Felchen sind geheimnisvolle Fische. Als wahre Meister der Anpassung sind sie in der Lage, Lebensraum, Nahrung, Laichplatz und Laichzeit der jeweiligen Situation anzupassen. Sie sind sehr scheu, lieben kaltes Wasser, leben in Schwärmen in den Tiefen der Seen – und sind nur schwer zu fotografieren und zu filmen. Damit ist auch gesagt, dass ihren markanten, grossen Augen und den prägenden Seitenlinien nichts entgeht; sie nehmen selbst kleinste Bewegungen im Wasser wahr. Dank ihrer bewundernswerten Agilität kommen Felchen in allen grösseren Schweizer Seen vor, heute jedoch in bedeutend kleinerer Zahl.

Ausgerechnet dieser Fisch ist unter Druck, wie der Schweizerische Fischereiverband in einer Medienmitteilung schreibt. Er hat die Felche deshalb zum Fisch des Jahres 2022 erkoren.

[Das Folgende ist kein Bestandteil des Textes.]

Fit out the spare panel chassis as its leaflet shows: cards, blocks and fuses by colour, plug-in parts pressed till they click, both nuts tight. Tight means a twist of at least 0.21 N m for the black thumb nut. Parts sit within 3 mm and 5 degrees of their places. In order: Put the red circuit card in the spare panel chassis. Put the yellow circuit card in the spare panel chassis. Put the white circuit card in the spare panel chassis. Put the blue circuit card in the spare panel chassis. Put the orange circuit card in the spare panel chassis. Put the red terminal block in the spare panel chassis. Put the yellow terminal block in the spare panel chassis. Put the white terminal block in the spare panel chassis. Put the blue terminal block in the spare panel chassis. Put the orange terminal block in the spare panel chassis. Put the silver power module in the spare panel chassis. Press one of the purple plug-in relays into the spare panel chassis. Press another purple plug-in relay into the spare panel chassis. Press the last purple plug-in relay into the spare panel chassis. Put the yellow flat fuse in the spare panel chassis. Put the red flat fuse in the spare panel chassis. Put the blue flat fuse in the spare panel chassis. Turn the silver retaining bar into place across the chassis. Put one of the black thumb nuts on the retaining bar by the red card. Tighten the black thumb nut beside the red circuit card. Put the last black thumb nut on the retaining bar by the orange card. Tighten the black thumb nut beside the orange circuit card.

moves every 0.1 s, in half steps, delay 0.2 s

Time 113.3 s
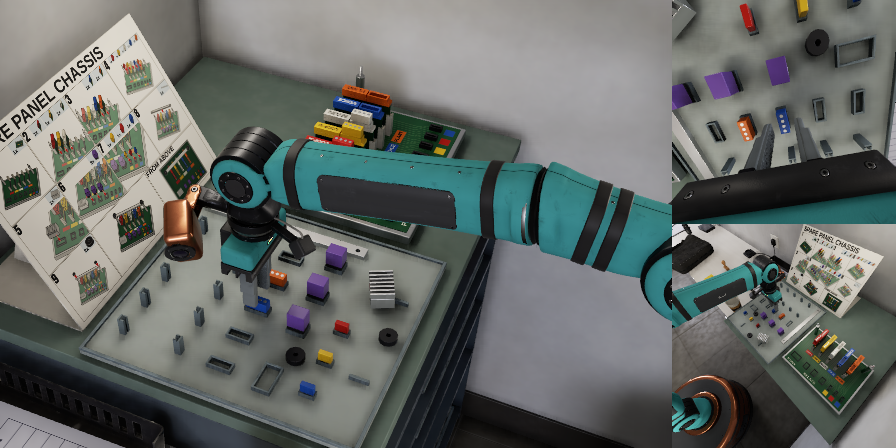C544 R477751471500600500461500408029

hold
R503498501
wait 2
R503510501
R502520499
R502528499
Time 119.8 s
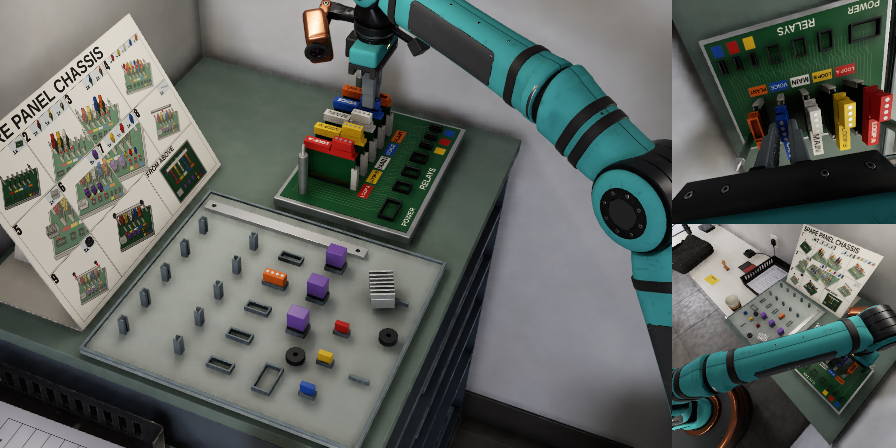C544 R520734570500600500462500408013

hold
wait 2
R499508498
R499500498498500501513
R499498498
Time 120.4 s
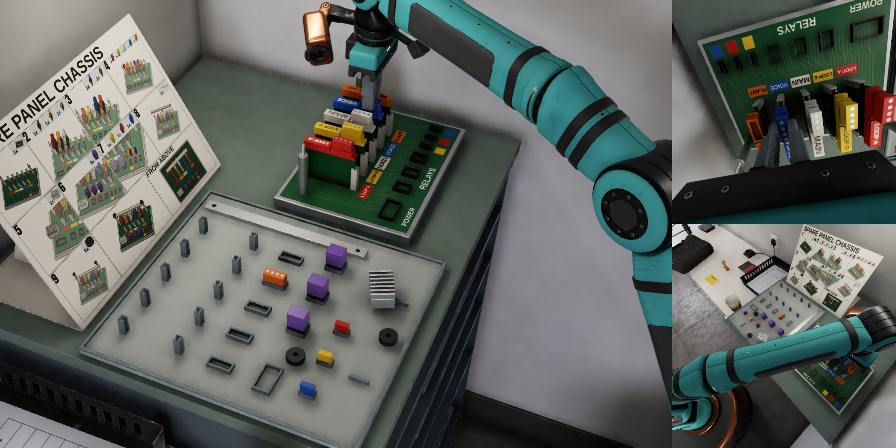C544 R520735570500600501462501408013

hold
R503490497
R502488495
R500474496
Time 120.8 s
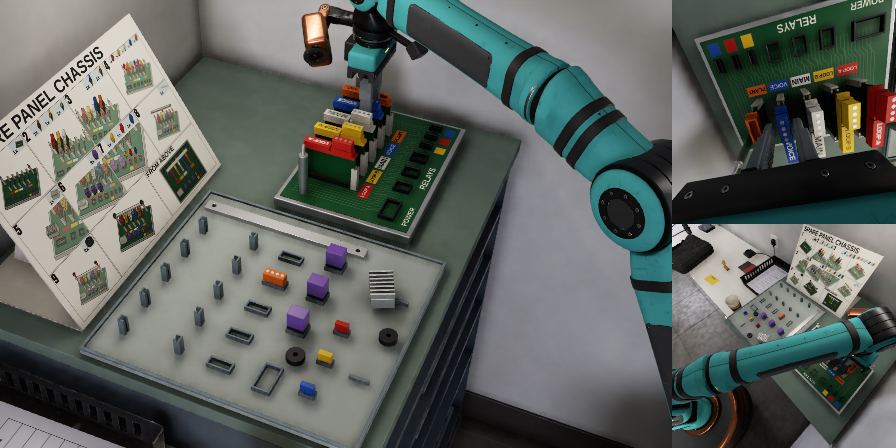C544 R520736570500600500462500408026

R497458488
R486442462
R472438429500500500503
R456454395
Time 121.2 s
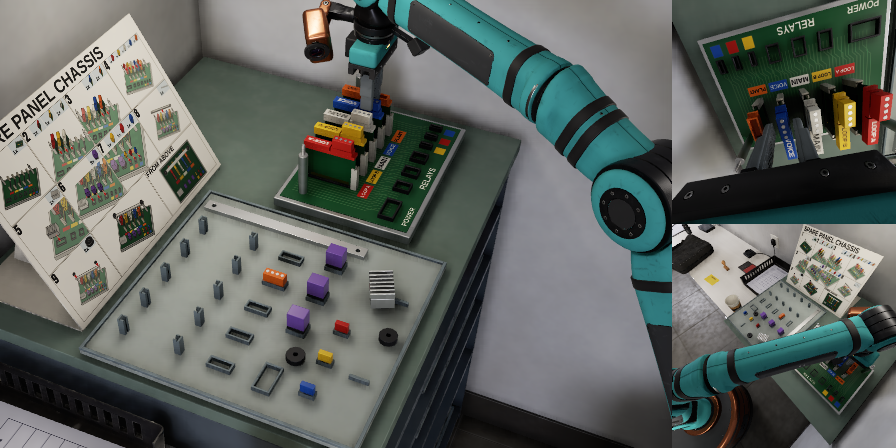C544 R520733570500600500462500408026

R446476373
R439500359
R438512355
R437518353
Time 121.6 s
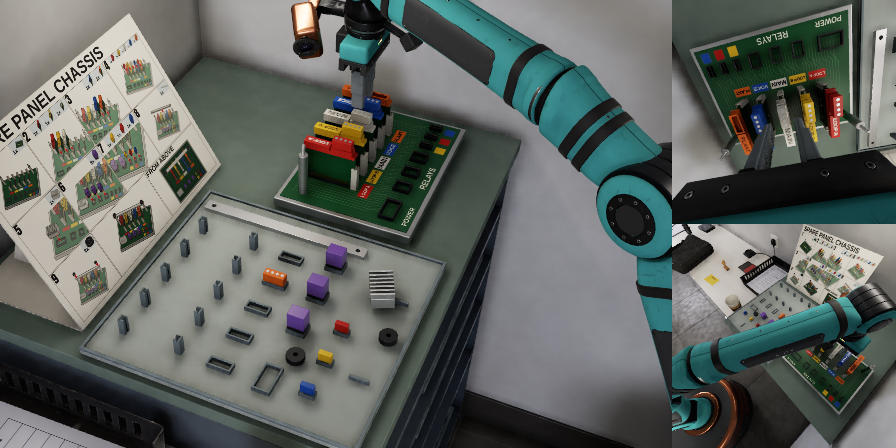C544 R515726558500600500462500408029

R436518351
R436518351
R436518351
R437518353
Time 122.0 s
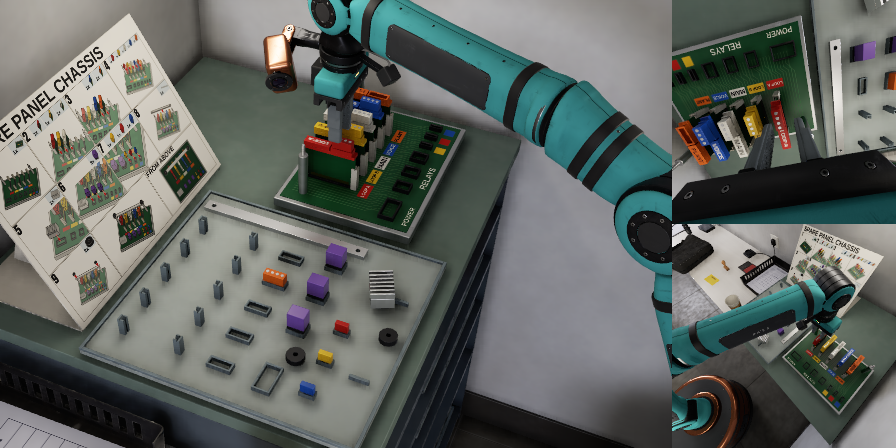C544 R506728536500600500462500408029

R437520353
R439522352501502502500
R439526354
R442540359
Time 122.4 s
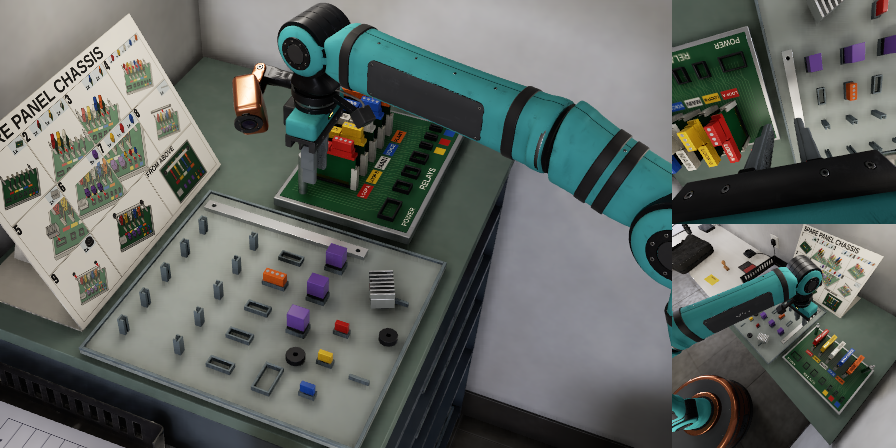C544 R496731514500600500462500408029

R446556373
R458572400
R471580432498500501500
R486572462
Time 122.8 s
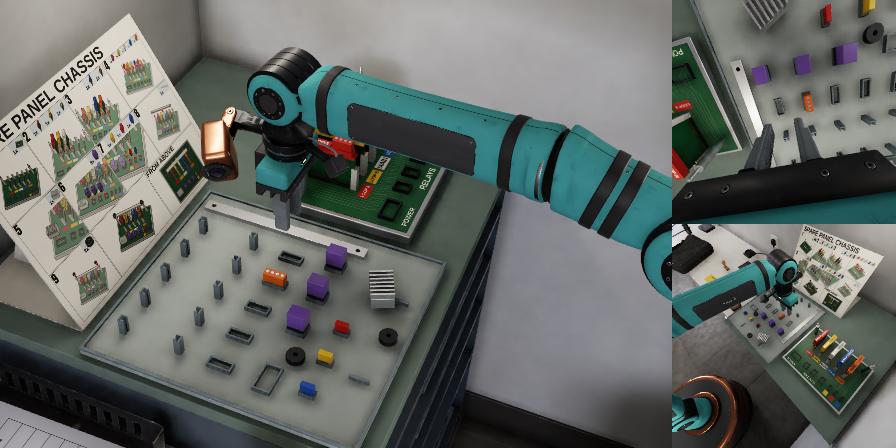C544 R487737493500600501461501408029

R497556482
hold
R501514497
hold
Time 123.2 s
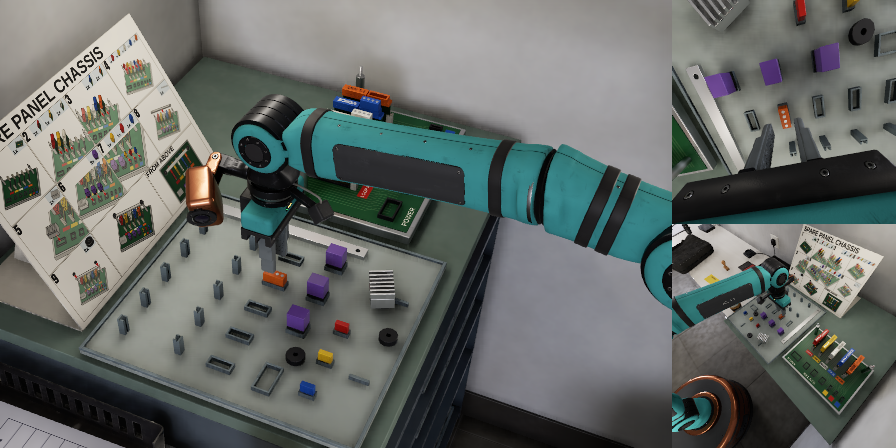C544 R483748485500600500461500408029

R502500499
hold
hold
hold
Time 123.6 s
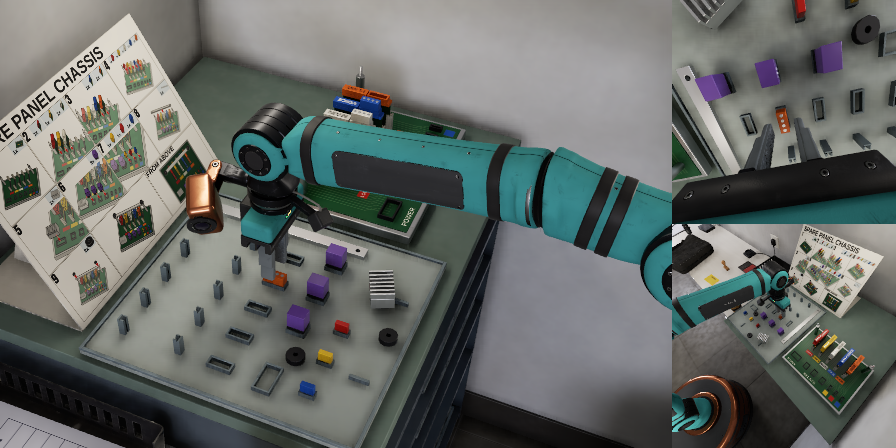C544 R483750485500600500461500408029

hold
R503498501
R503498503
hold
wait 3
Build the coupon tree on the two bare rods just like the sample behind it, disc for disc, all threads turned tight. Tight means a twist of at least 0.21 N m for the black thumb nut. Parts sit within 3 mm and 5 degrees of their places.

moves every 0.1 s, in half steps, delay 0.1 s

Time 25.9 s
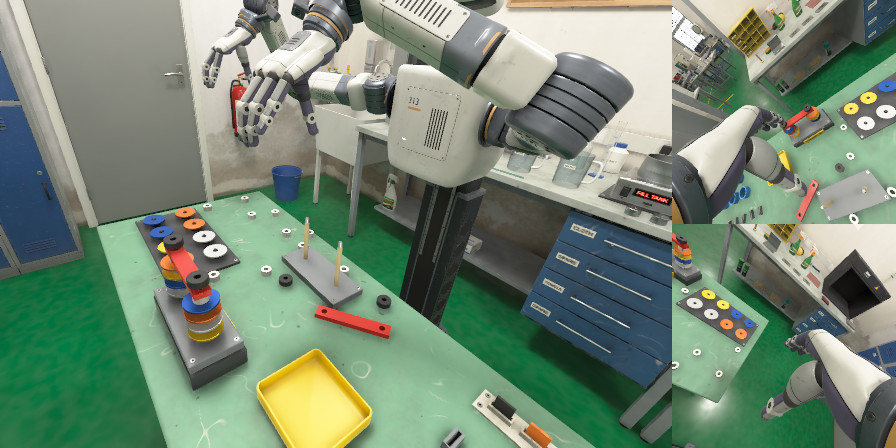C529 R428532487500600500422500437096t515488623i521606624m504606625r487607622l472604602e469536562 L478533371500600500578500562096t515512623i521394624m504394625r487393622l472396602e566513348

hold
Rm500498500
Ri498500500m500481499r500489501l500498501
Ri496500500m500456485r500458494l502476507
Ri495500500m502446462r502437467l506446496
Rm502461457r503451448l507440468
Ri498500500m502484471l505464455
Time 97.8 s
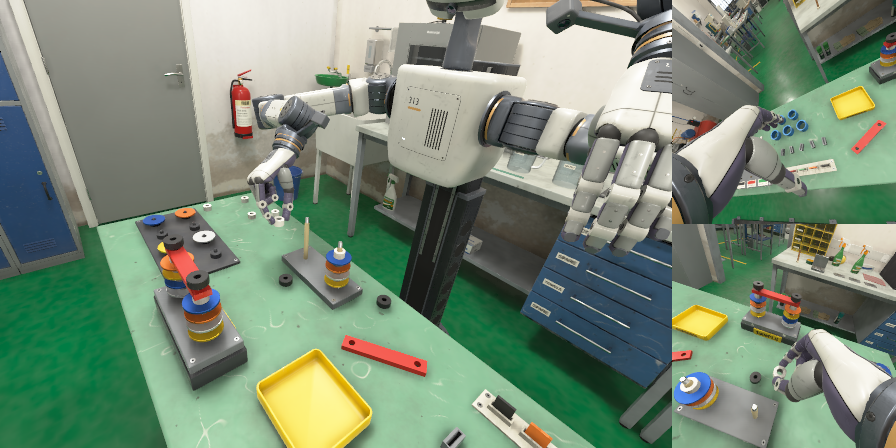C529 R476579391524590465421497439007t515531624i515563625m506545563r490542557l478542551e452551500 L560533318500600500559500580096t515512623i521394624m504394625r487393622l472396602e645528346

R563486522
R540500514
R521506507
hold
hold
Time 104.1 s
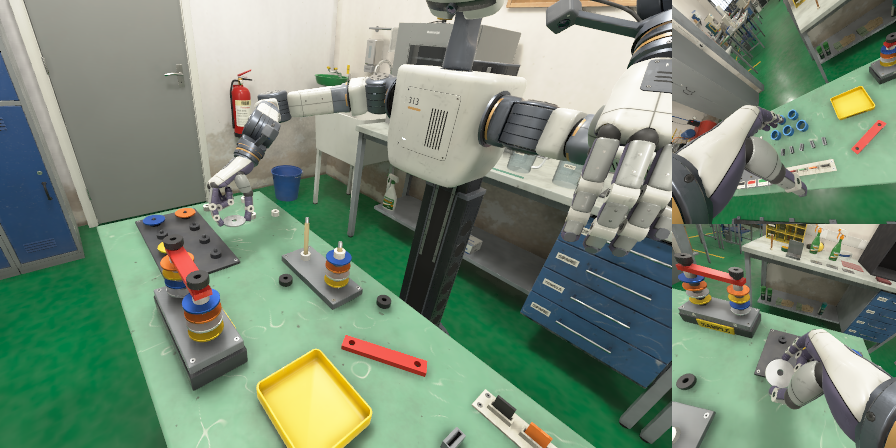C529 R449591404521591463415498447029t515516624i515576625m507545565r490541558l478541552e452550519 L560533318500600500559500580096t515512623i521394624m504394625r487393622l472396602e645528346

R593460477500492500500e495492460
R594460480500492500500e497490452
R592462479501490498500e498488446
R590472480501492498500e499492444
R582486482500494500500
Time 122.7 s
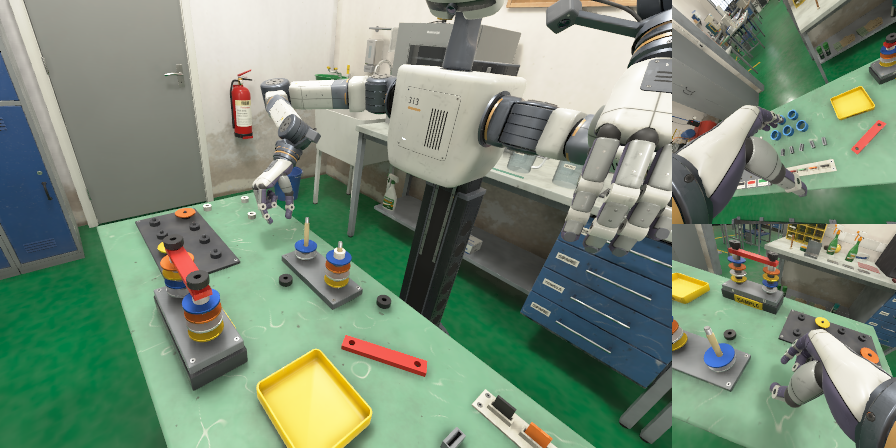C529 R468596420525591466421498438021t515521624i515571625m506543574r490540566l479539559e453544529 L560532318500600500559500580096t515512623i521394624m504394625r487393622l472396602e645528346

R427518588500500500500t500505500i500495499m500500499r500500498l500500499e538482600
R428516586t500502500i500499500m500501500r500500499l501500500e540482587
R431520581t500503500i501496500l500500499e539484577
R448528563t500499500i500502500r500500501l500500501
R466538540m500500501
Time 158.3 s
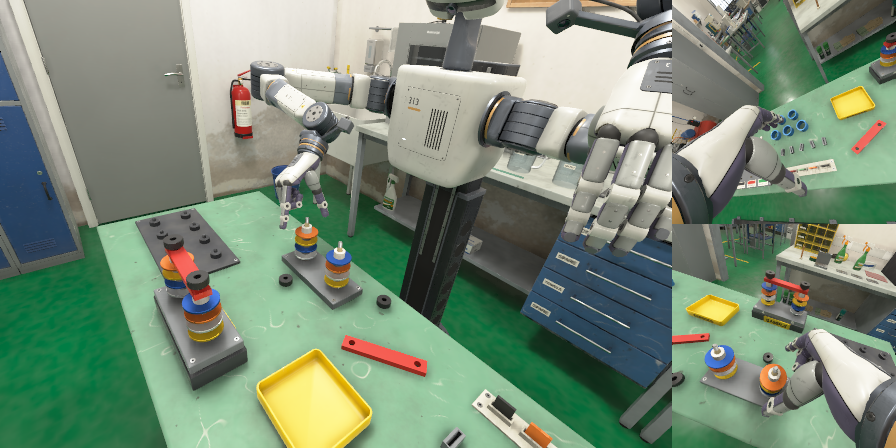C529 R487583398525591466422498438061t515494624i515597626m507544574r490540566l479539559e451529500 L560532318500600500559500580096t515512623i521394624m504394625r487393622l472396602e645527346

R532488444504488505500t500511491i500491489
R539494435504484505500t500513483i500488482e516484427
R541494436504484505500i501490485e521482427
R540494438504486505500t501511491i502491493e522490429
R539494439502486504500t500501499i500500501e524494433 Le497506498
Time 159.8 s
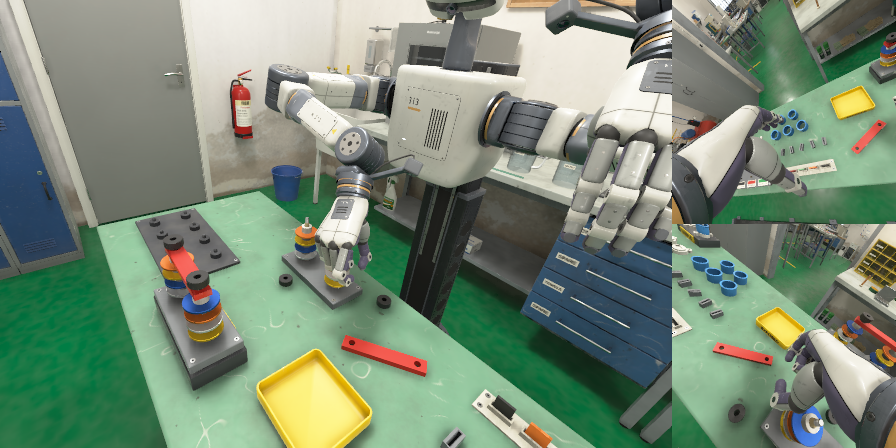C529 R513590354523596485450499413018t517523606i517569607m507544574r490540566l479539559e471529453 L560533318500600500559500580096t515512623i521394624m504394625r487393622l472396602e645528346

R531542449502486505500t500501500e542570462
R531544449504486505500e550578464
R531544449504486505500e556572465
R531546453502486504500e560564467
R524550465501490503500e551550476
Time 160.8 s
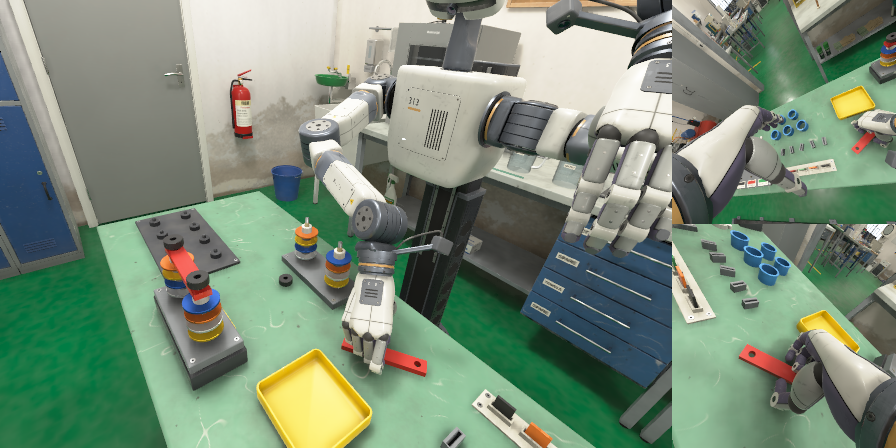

Viele verbinden ein Fischmenü aus einheimischem Fang mit Felchen, die Felche gilt als Brotfisch schlechthin. Ihr Rückgang ist laut Fischereiverband beängstigend: In den 1990er-Jahren hätten die Fischer 1500 Tonnen Felchen aus Schweizer Seen gezogen, 2019 seien es noch 486 Tonnen gewesen. Ausgerechnet die anpassungsfähigen Felchen seien Opfer der sich verschlechternden Lebensbedingungen im Wasser. «Die Zahlen müssen uns zu denken geben», so der Fischereiverband. Insbesondere der Sauerstoff sei durch die Überdüngung vieler Seen im letzten Jahrhundert in Tiefenregionen und an ihren Laichplätzen zu knapp geworden. In Seen des Luzerner und Aargauer Mittellandes liessen sich die erloschenen Bestände bis heute nur mit künstlicher Aufzucht erhalten. Die natürliche Fortpflanzung sei langfristig massiv eingeschränkt. Auch verbaute Ufer oder chemische Verschmutzungen machten den Felchen zu schaffen. Aktuell seien rund 24 verschiedene Arten bekannt. Laut dem Fischereiverband ist ein Drittel der ursprünglich mindestens 35 Felchenarten in den letzten 150 Jahren ausgestorben. 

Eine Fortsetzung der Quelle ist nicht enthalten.